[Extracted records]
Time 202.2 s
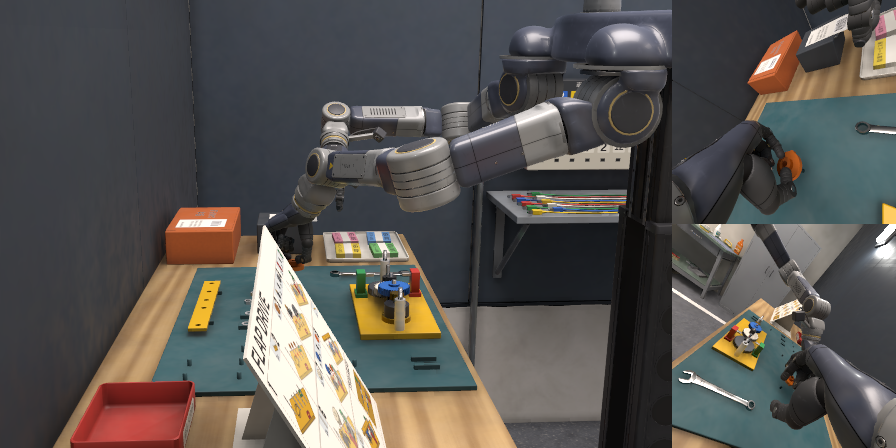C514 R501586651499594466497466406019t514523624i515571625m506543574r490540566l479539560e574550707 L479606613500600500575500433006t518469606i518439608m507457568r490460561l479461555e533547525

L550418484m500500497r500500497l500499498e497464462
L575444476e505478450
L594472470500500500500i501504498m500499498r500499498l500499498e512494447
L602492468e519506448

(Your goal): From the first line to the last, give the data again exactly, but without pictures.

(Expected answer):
Time 202.2 s
C514 R501586651499594466497466406019t514523624i515571625m506543574r490540566l479539560e574550707 L479606613500600500575500433006t518469606i518439608m507457568r490460561l479461555e533547525

L550418484m500500497r500500497l500499498e497464462
L575444476e505478450
L594472470500500500500i501504498m500499498r500499498l500499498e512494447
L602492468e519506448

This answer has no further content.